荷衣摇头道:“不疼,只要能跟你在一起,怎样都不疼。”
钦涯激动地抱着荷衣,要把她揉进他的骨肉,永远也不要分开。
一旁的于子期,心里酸酸地别开脸,牵着马缓慢地前行。
荷衣这才查觉到于子期的不妥,轻声道:“好了,我们快赶路吧。虽然折枝放过了我们,但是安达国王未必会罢休。他们郝尔漠国神圣的仪式被我们搅了,他肯定不会轻易放过我们。快点上马,赶路。”
不等他们查觉到危机,安达国王的勇士们已经等在了山角下。那奔腾的马,浩浩荡荡地从山角下的大路奔来。
于子期紧张道:“已经来不及了。”
片刻的功夫,上百的人马重新将他们围得水泄不通。他们被安达国王抓回了大牢。
郝尔漠国皇宫外的大牢内,于子期与钦涯被关在一间牢房。牢房四处潮湿,蟑螂虫子四处爬。竟然还有毒蛇探出头来。于子期不费功夫,一掌霹死了那条青色的毒蛇。
钦涯轻声道:“其实你完全可以逃出去。”
于子期低沉地道:“你知道我为什么没有一个人逃。”
钦涯明白地点道:“是,我知道。你对荷衣的爱超过我。”
于子期笑道:“什么事都有先来后到。我迟来了太久,久到没有机会把她从你手里夺回来。”
钦涯坚决道:“就算是你要夺,我也不同意。”
于子期轻笑道:“放心,我不夺。除非你不在这个人世了,我会替你照顾荷衣。”
钦涯放心道:“这样,我死也死得放心了。”
于子期轻声道:“不要说这些话。如果你死了,荷衣也活不了。生与死是没有办法将你们分开。荷衣她有多倔强,我比你清楚。”
钦涯笑道:“放心,就是死我也不放弃荷衣。”
一个苍老硬朗地老者走来,站在牢门外大笑,“死到临头了,还如此风流。两个大男人为了一个女人,甘愿受这等屈辱。”

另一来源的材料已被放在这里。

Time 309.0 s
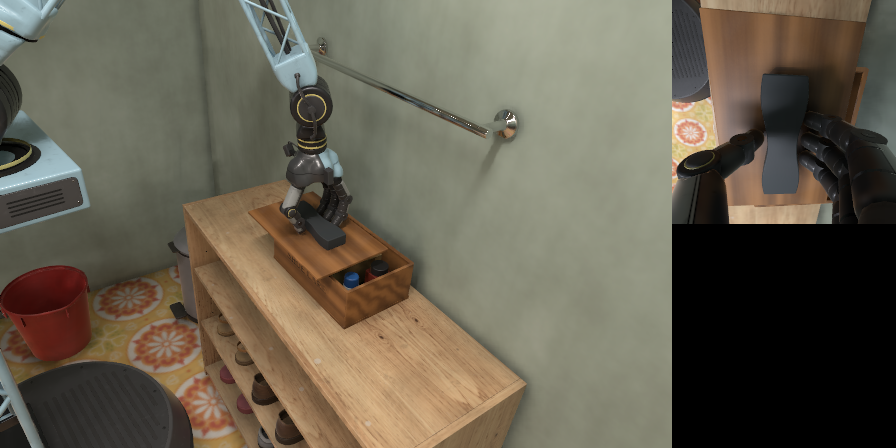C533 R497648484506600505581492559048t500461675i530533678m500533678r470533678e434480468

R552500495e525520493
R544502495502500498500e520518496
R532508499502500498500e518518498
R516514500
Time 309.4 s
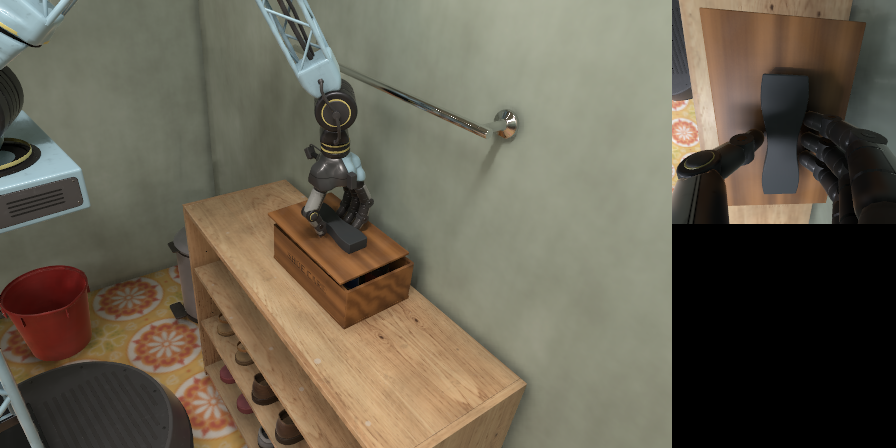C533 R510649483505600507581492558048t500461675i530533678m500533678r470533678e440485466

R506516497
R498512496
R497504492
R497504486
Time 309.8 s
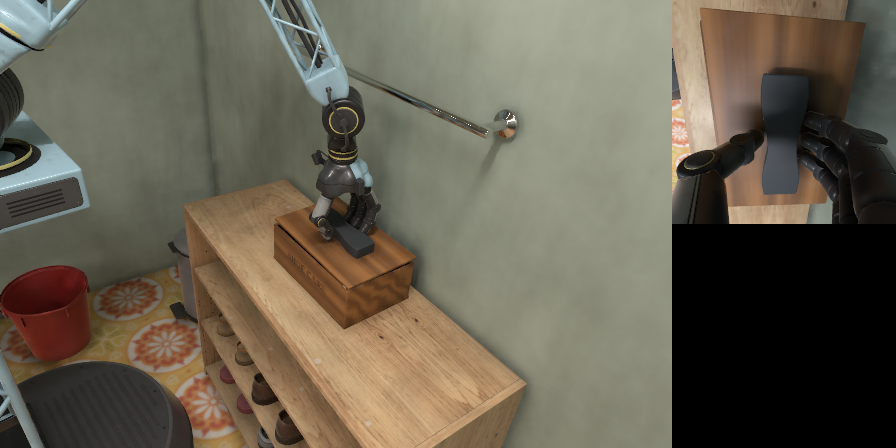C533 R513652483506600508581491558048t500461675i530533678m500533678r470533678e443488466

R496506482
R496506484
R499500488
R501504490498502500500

钦涯望着安达国王,笑道:“一国大王,为了两个小小囚徒屈身到这样的牢房来,真是奇事。”
安达笑道:“这是本王的牢房,为何来不得?本王倒是想看看当年英勇的古域国颢琰王为了一个女人,是什么样的可怜样。”
钦涯轻声笑道:“你不用羞辱我,没有必要。如今我对你没有任何利用价值,还搅了你郝尔漠国神圣的仪式,得罪你列祖列宗。你究竟要怎么处置我?”
安达笑道:“算你识趣。本来,本王打算安安心心地退位。没想到搅我郝尔漠国安宁的人竟然是你。你以为你只是搅乱了神圣的仪式吗?”
按照郝尔漠国的风俗,随着正王子殿下大婚仪式的失败告终,将是灾难的开始。只有将搅局者火烧祭拜祖仙,才能得到原谅,幸免灾难地到来。火烧祭拜的仪式就设在次日,安达一刻也不愿意再等。加之他对钦涯的忍耐已经达到极限。上一次毁约,取消了合作攻打古域斩的计划还让安达耿耿记恨。
折枝给荷衣单独安排了一间干净明亮的牢房,“对不起,我的王妃。这一切都是父王的意思。虽然他慈祥,但是对于有损郝尔漠国安宁的事,他绝对不会允许。我会向父王求情,请他放你一条生路。”
荷衣着急道:“他会对钦涯他们做什么?”
折枝无奈道:“明天会将你们火烧,以祭拜神明。”
荷衣摊软道:“你让我见钦涯,我现在要见到他。”
折枝轻声道:“为什么你誓死也要认定他,他曾经阅女无数,连雅娜公主也是他的相好。为什么你要喜欢一个感情不专一的人?”
荷衣摇头,反驳道:“不,不是的。钦涯不是你说的那样。你不是想知道我们的故事吗?我都告诉你。”
折枝认真地听荷衣讲解,从荷衣的前世到冥界的那场考验,到钦涯的仇恨,到现在。她一点也没有落下,一讲就是天黑。
郝尔漠国信奉神明,对于生死轮回之说毫不怀疑。折枝神色惊讶地道:“转了世,你仍旧记得他?”